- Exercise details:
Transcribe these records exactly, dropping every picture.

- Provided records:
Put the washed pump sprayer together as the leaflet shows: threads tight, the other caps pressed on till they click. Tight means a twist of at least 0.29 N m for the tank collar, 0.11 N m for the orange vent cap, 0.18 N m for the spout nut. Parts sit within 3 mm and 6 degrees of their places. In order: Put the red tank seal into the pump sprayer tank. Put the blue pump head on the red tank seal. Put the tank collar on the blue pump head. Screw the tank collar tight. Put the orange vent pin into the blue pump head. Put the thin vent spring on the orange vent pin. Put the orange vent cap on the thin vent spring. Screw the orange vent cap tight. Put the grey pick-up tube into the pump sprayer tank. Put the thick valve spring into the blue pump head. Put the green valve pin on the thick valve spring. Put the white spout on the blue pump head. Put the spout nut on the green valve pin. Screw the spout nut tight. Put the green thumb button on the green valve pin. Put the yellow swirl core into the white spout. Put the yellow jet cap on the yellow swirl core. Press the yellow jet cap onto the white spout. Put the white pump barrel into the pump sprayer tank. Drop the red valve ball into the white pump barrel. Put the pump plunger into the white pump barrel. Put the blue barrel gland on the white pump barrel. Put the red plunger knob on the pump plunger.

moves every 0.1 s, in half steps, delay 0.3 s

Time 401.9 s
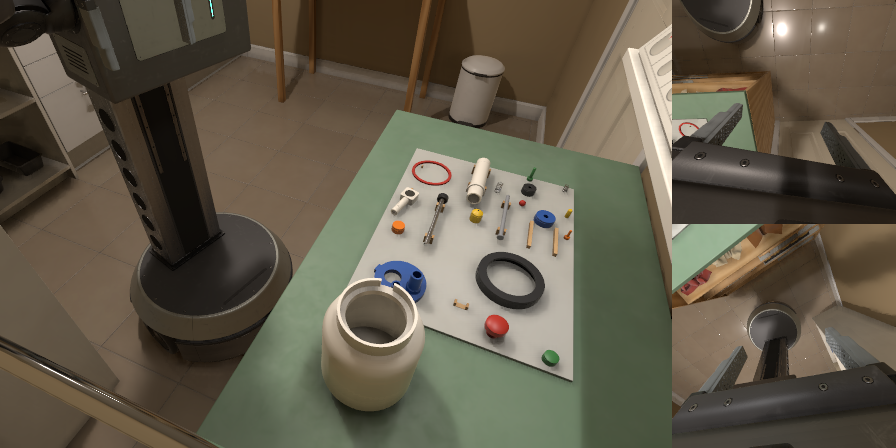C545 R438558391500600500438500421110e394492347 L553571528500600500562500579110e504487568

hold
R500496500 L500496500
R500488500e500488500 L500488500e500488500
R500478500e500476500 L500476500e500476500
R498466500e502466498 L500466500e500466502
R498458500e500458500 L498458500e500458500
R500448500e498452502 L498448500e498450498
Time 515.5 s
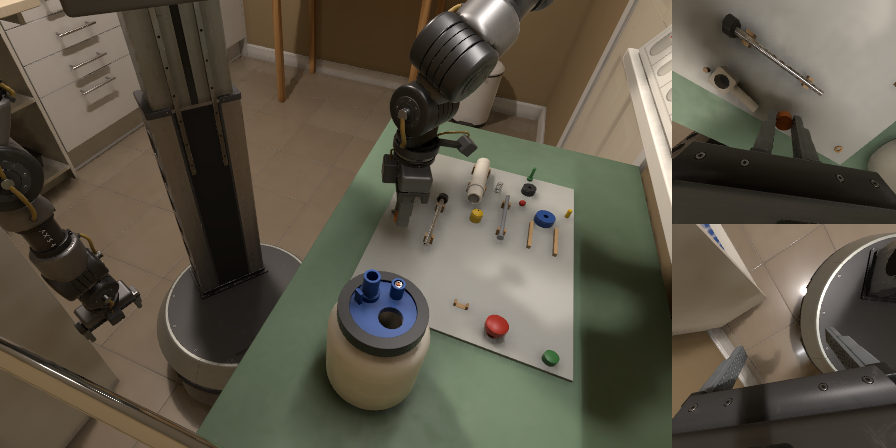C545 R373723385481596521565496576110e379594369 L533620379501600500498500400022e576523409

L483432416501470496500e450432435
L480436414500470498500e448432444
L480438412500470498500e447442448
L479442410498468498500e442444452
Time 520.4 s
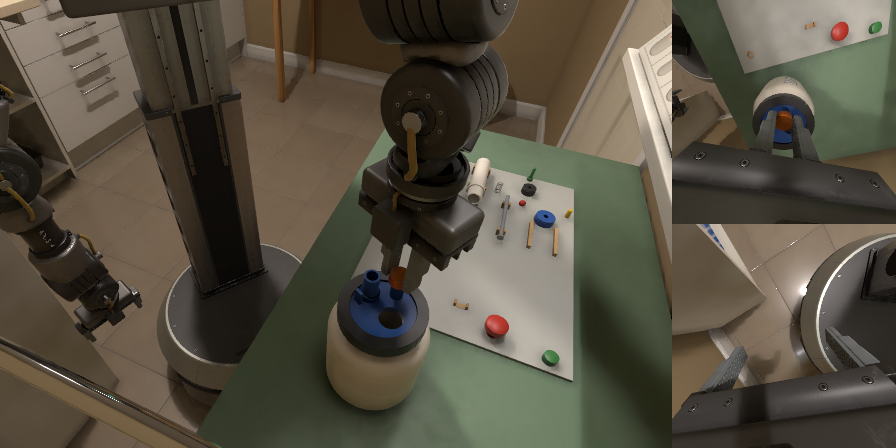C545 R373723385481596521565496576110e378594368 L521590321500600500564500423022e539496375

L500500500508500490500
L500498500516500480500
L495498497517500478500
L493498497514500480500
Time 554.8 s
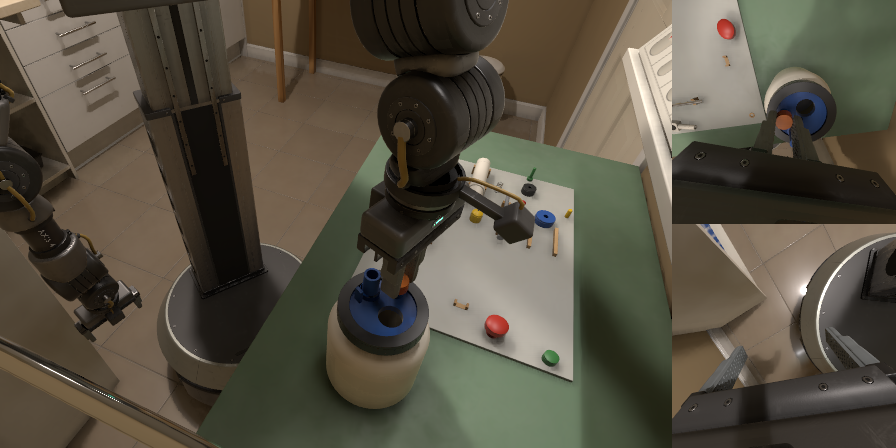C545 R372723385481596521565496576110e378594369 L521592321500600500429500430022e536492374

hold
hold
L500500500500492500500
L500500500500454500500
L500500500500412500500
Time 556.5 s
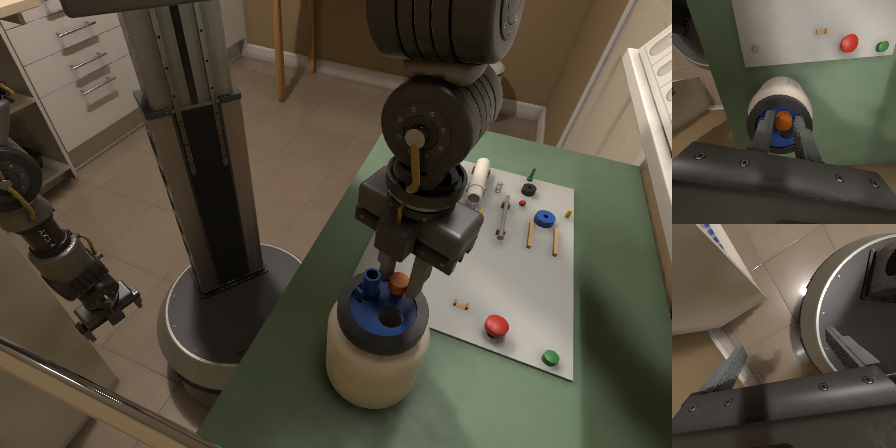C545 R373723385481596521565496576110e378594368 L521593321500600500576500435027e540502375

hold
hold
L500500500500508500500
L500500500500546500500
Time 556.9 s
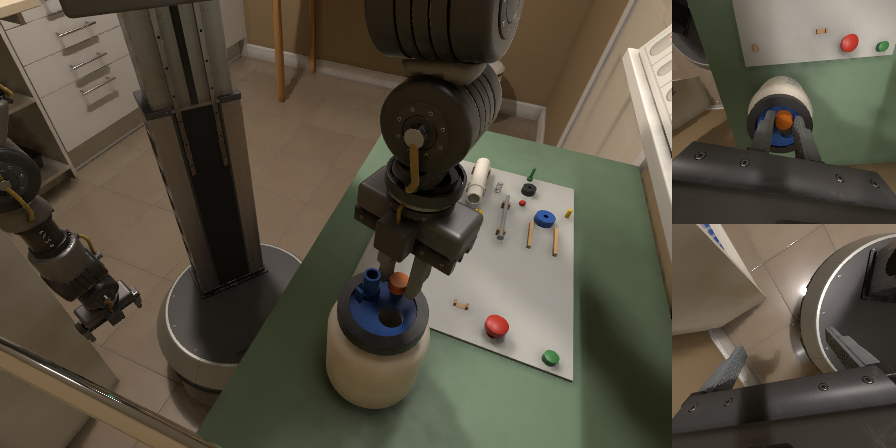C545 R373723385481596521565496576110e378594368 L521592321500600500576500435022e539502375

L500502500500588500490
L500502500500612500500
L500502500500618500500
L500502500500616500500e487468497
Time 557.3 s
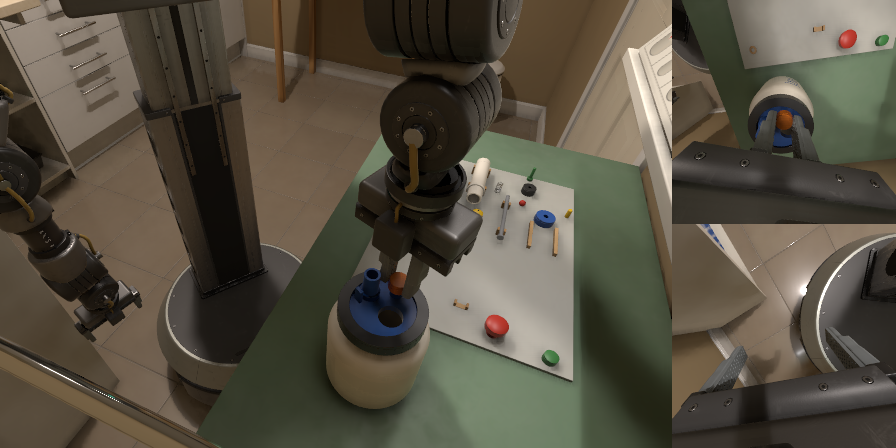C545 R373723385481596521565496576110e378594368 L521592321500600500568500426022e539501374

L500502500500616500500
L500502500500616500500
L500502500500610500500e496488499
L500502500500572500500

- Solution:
Put the washed pump sprayer together as the leaflet shows: threads tight, the other caps pressed on till they click. Tight means a twist of at least 0.29 N m for the tank collar, 0.11 N m for the orange vent cap, 0.18 N m for the spout nut. Parts sit within 3 mm and 6 degrees of their places. In order: Put the red tank seal into the pump sprayer tank. Put the blue pump head on the red tank seal. Put the tank collar on the blue pump head. Screw the tank collar tight. Put the orange vent pin into the blue pump head. Put the thin vent spring on the orange vent pin. Put the orange vent cap on the thin vent spring. Screw the orange vent cap tight. Put the grey pick-up tube into the pump sprayer tank. Put the thick valve spring into the blue pump head. Put the green valve pin on the thick valve spring. Put the white spout on the blue pump head. Put the spout nut on the green valve pin. Screw the spout nut tight. Put the green thumb button on the green valve pin. Put the yellow swirl core into the white spout. Put the yellow jet cap on the yellow swirl core. Press the yellow jet cap onto the white spout. Put the white pump barrel into the pump sprayer tank. Drop the red valve ball into the white pump barrel. Put the pump plunger into the white pump barrel. Put the blue barrel gland on the white pump barrel. Put the red plunger knob on the pump plunger.

moves every 0.1 s, in half steps, delay 0.3 s

Time 401.9 s
C545 R438558391500600500438500421110e394492347 L553571528500600500562500579110e504487568

hold
R500496500 L500496500
R500488500e500488500 L500488500e500488500
R500478500e500476500 L500476500e500476500
R498466500e502466498 L500466500e500466502
R498458500e500458500 L498458500e500458500
R500448500e498452502 L498448500e498450498
Time 515.5 s
C545 R373723385481596521565496576110e379594369 L533620379501600500498500400022e576523409

L483432416501470496500e450432435
L480436414500470498500e448432444
L480438412500470498500e447442448
L479442410498468498500e442444452
Time 520.4 s
C545 R373723385481596521565496576110e378594368 L521590321500600500564500423022e539496375

L500500500508500490500
L500498500516500480500
L495498497517500478500
L493498497514500480500
Time 554.8 s
C545 R372723385481596521565496576110e378594369 L521592321500600500429500430022e536492374

hold
hold
L500500500500492500500
L500500500500454500500
L500500500500412500500
Time 556.5 s
C545 R373723385481596521565496576110e378594368 L521593321500600500576500435027e540502375

hold
hold
L500500500500508500500
L500500500500546500500
Time 556.9 s
C545 R373723385481596521565496576110e378594368 L521592321500600500576500435022e539502375

L500502500500588500490
L500502500500612500500
L500502500500618500500
L500502500500616500500e487468497
Time 557.3 s
C545 R373723385481596521565496576110e378594368 L521592321500600500568500426022e539501374

L500502500500616500500
L500502500500616500500
L500502500500610500500e496488499
L500502500500572500500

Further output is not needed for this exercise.